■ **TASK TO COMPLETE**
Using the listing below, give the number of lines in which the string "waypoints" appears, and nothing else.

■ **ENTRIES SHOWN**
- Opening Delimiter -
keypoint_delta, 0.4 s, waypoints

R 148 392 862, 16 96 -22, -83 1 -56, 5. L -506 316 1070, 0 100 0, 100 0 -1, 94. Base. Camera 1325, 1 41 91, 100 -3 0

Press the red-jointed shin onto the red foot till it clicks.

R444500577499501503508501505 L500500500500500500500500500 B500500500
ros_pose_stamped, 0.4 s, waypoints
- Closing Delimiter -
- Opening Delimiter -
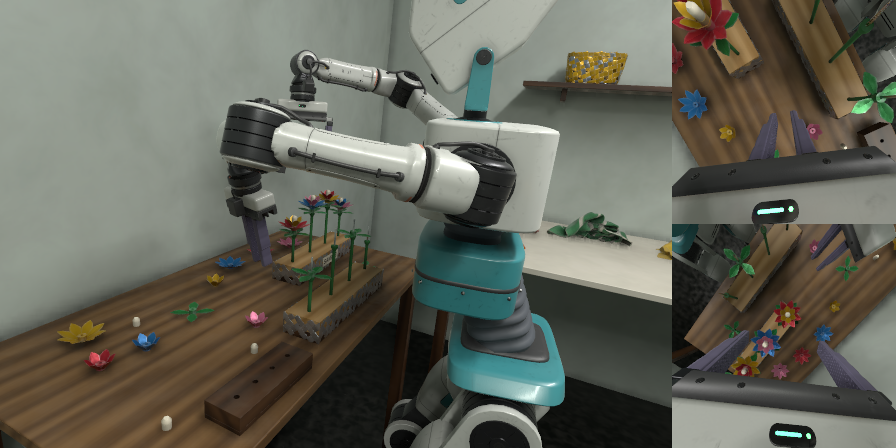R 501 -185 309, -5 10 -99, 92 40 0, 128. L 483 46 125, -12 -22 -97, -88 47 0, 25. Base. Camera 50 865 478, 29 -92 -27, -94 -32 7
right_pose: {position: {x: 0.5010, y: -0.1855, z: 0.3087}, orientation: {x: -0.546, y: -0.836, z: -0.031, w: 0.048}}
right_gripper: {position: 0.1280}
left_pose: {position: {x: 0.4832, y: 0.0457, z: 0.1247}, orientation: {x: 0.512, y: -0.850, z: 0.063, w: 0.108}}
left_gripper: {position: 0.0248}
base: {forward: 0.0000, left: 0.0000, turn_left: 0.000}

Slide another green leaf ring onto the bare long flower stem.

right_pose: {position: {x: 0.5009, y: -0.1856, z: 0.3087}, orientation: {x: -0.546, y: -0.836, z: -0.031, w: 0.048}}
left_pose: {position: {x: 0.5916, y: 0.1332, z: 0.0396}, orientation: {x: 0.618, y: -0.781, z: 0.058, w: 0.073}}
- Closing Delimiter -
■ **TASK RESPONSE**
2